6. Maintenance Comparison
Flying Shear
- Requires maintenance of carriage system
- Servo motors and encoders
- Timing and synchronization critical
Rotary Shear
- Rotating blade maintenance
- Simpler mechanical system
- Easier servicing and lower downtime
7. Typical Industries
Flying Shear Applications
- Roofing and cladding production
- Structural steel manufacturing
- Automotive components
- High-volume production lines
Rotary Shear Applications
- Coil processing lines
- Tube mills
- Strip trimming and slitting operations
- Continuous manufacturing processes
8. Advantages and Disadvantages
Flying Shear
Advantages
- High precision cut-to-length
- Continuous production
- Suitable for finished profiles
- High automation capability
Disadvantages
- Higher cost
- More complex system
- Higher maintenance requirements
Rotary Shear
Advantages
- Simple design
- Continuous operation
- Lower cost
- Low maintenance
- High throughput
Disadvantages
- Limited flexibility for cut-to-length
- Less precise for variable lengths
- Not ideal for finished profile cutting
9. When to Choose Each Option
Choose Flying Shear When:
- Precise cut-to-length is required
- Finished profiles need accurate lengths
- Production speed and quality are critical
Example: Roofing panel production lines
Choose Rotary Shear When:
- Continuous strip processing is required
- Cutting is part of inline processing
- Simplicity and reliability are priorities
Example: Tube mills and coil processing lines
10. Real Production Examples
Example 1: Roofing Panel Manufacturing
- System: Flying shear
- Requirement: Accurate panel lengths
Ensures precise finished products
Example 2: Tube Mill Production
- System: Rotary shear
- Requirement: Continuous strip processing
High-speed continuous cutting
Example 3: Coil Processing Line
- System: Rotary shear
11. FAQ
What is the main difference between flying shear and rotary shear?
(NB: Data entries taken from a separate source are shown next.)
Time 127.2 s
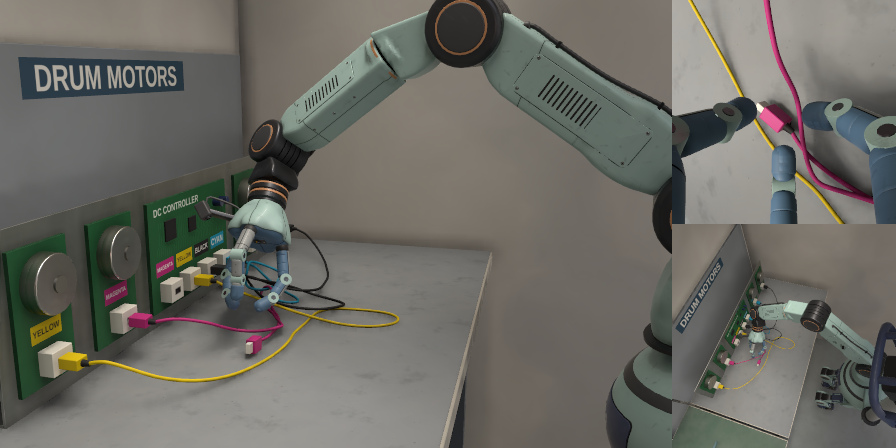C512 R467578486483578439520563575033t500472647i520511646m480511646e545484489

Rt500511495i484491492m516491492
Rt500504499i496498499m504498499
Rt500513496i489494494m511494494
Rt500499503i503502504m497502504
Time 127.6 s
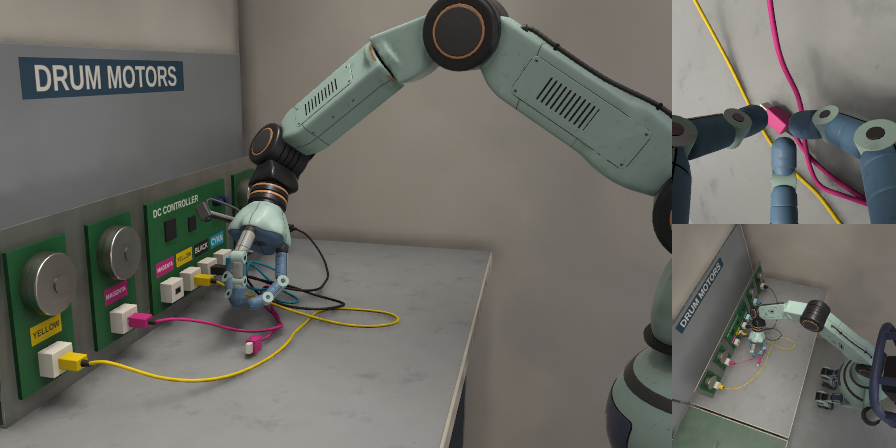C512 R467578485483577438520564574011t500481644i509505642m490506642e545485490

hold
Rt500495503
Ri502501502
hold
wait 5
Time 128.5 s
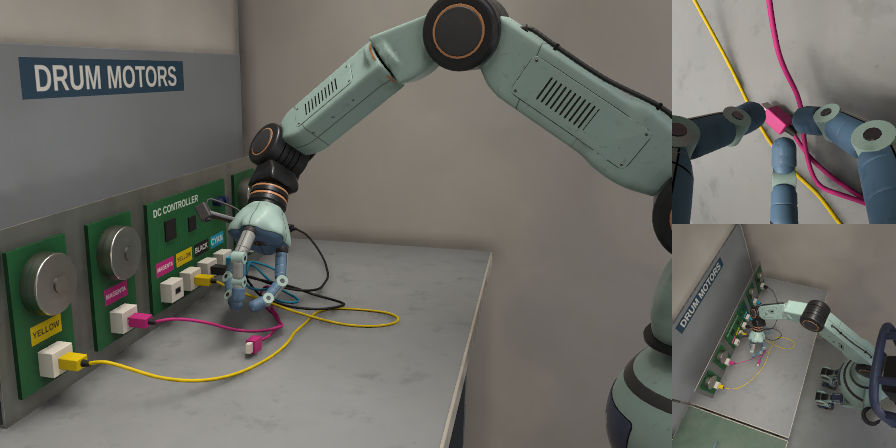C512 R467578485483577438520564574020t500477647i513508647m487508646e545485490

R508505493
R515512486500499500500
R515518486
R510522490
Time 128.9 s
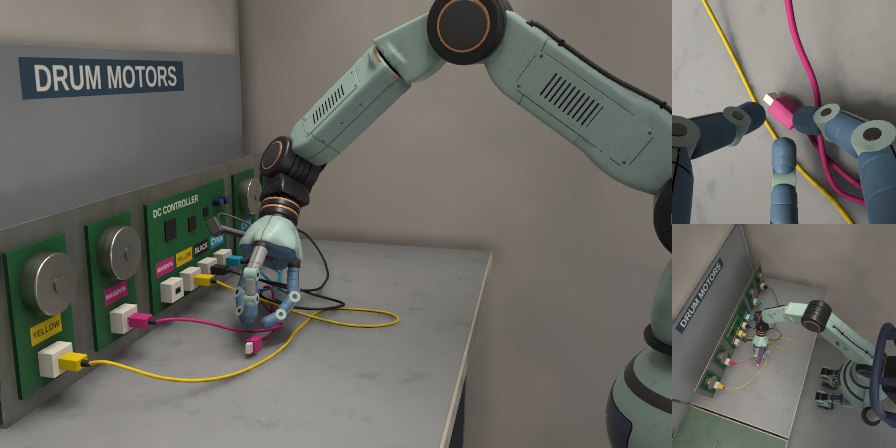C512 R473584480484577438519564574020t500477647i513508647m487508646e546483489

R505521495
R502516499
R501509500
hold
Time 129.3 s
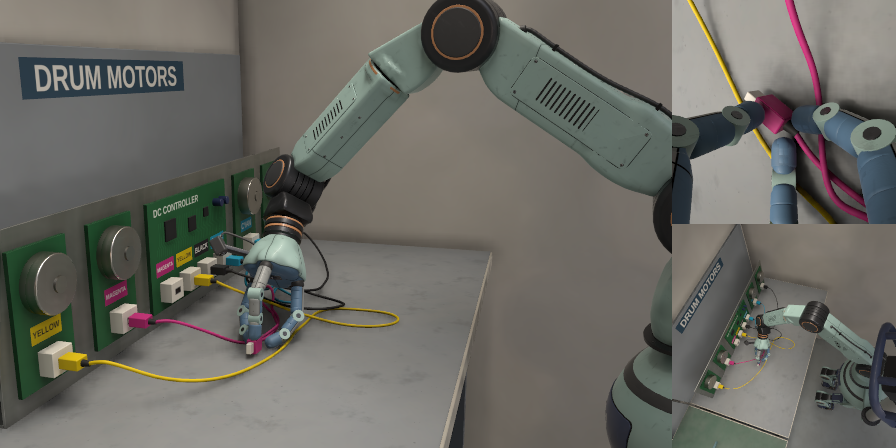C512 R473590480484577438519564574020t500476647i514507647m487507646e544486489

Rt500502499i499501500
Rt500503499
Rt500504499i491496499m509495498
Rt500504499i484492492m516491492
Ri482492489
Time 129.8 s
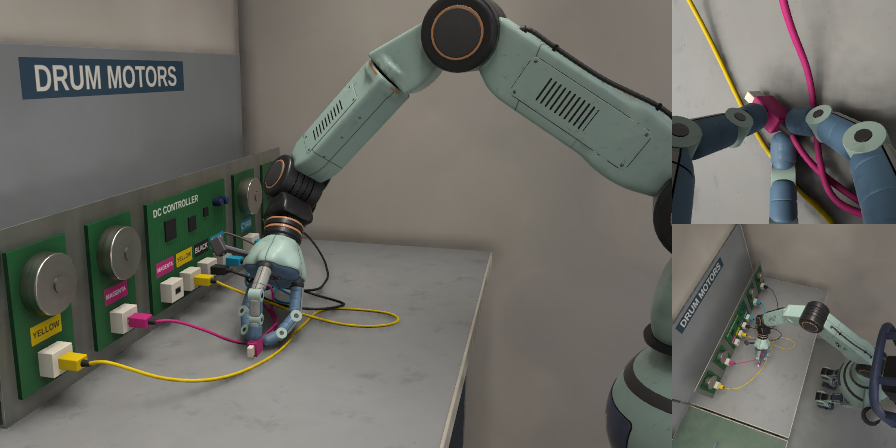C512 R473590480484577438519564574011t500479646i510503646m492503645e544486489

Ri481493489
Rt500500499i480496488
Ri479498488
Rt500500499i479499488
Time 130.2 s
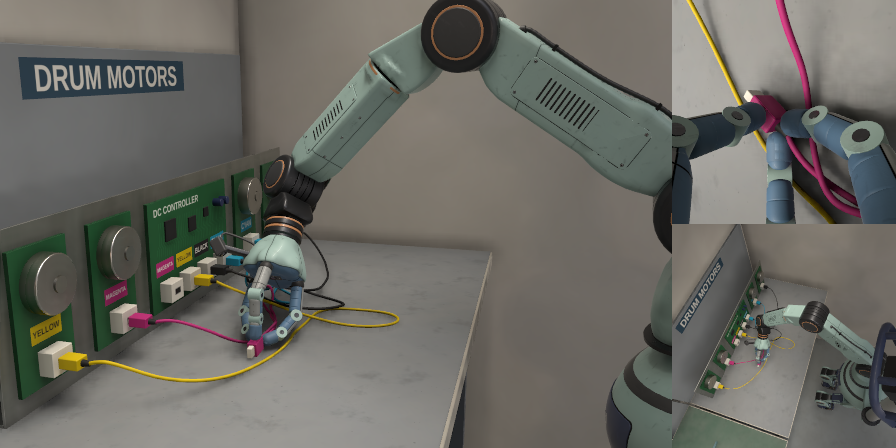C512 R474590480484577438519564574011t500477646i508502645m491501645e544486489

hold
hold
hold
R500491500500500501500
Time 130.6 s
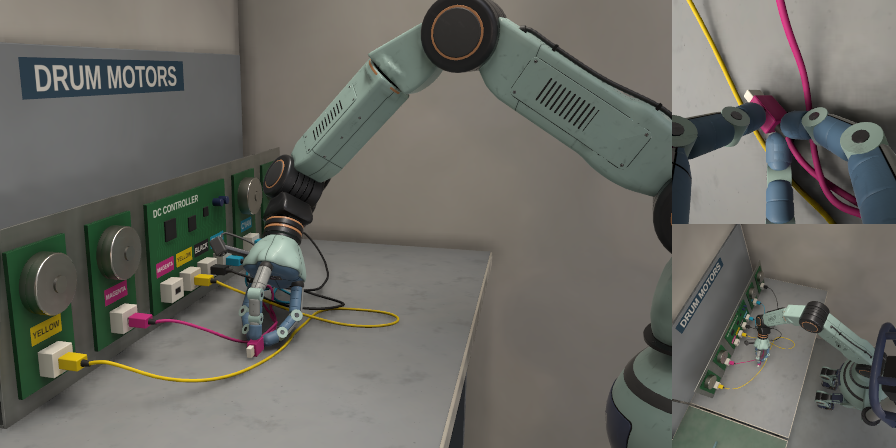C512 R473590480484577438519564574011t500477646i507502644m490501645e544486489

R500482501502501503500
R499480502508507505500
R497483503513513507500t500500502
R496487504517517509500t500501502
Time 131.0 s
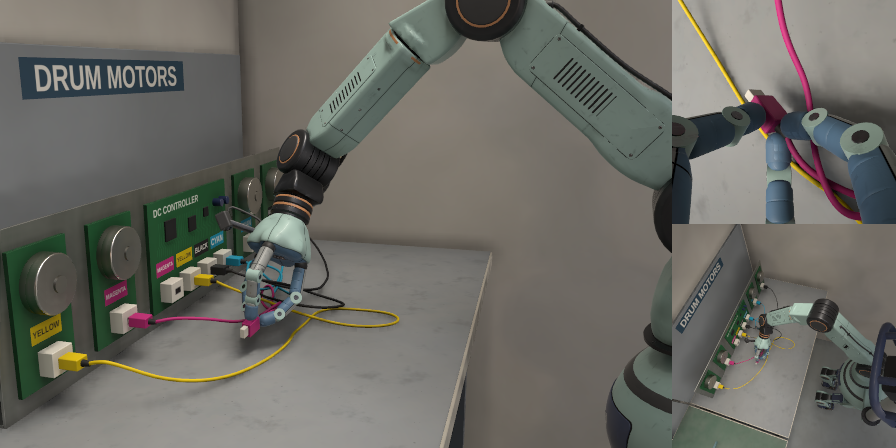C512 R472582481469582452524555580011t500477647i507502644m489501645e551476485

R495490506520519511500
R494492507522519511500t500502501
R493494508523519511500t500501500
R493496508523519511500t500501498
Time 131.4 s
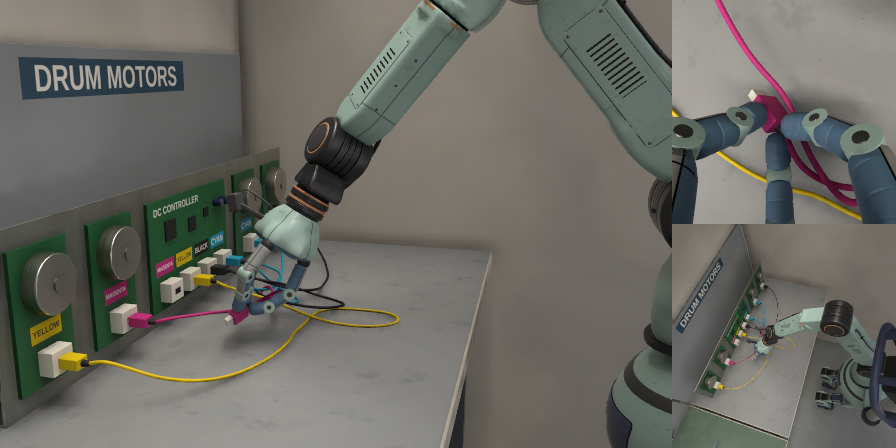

Flying shear moves with the material to cut precise lengths, while rotary shear uses rotating blades for continuous cutting.
Which is more accurate?
Flying shear is more accurate for cut-to-length applications.
Which is faster?
Both are high-speed, but rotary shear offers maximum continuous throughput.
Which is cheaper?
Rotary shear systems are generally cheaper.
Which is better for roll forming lines?
Flying shear is better for finished profile cutting, while rotary shear is better for continuous strip processing.
Which should I choose?
Choose flying shear for precision and finished products, and rotary shear for continuous, high-speed processing.